As with 22 other asteroids – starting with 913 Otila, and ending with 1144 Oda – Reinmuth selected names from this calendar due to his many asteroid discoveries that he had trouble thinking of proper names. These names are not related to the discoverer's contemporaries. Lutz Schmadel, the author of the Dictionary of Minor Planet Names learned about Reinmuth's source of inspiration from private communications with Dutch astronomer Ingrid van Houten-Groeneveld, who worked as a young astronomer at Heidelberg.

== Physical characteristics ==

In the Tholen classification, Gunila is an X-type asteroid, and somewhat similar to that of a dark D-type (XD). In the Tholen-like taxonomy of the Small Solar System Objects Spectroscopic Survey (S3OS2), the asteroid is also an X-type, while in the S3OS2-survey's SMASS-like taxonomy it is an Xk-subtype that transitions to the K-type asteroids.

=== Rotation period ===

In October 2013, a rotational lightcurve of Gunila was obtained from photometric observations by the ASTR315 class at the University of Maryland. Lightcurve analysis gave an ambiguous rotation period of 8.37±0.12 hours with a low brightness variation of 0.11±0.01 magnitude (U=2), indicative of a rather spherical shape. An alternative period determination by Tom Polakis in 2018 gave 16.633±0.023 hours (or twice the period), also with a low amplitude of 0.12±0.02 magnitude (U=2). In September 2001, an unsuccessful attempt to measure the asteroid's period was made by Brian Warner at the Palmer Divide Observatory in Colorado (U=n.a.).

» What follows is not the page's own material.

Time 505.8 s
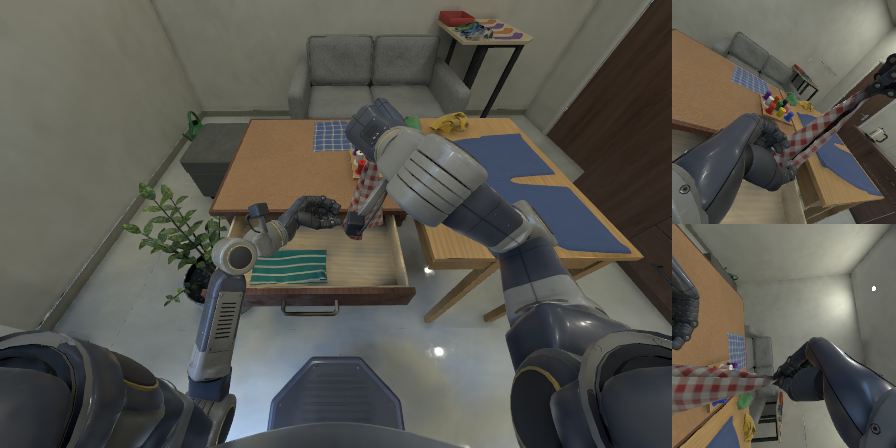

=== Diameter and albedo ===

According to the survey carried out by the Infrared Astronomical Satellite IRAS, Gunila measures 73.87±1.3 kilometers (km) in diameter and its surface has an albedo of 0.0477±0.002. The Japanese Akari satellite gave a larger diameter of 92.90±1.44 km and an albedo of 0.031±0.001, as did various publications of the NEOWISE mission of NASA's Wide-field Infrared Survey Explorer, with diameters of 95.689±1.941 km or larger. The Collaborative Asteroid Lightcurve Link adopts the results from IRAS, and gives a diameter of 73.87 km with an albedo of 0.0477 based on an absolute magnitude of 9.58.

Three asteroid occultations between 2006 and 2014, gave an estimated diameter of 74, 92 and 93 kilometers, respectively. These timed observations are taken when the asteroid passes in front of a distant star. However the measurements for Gunila were of poor quality in all three cases.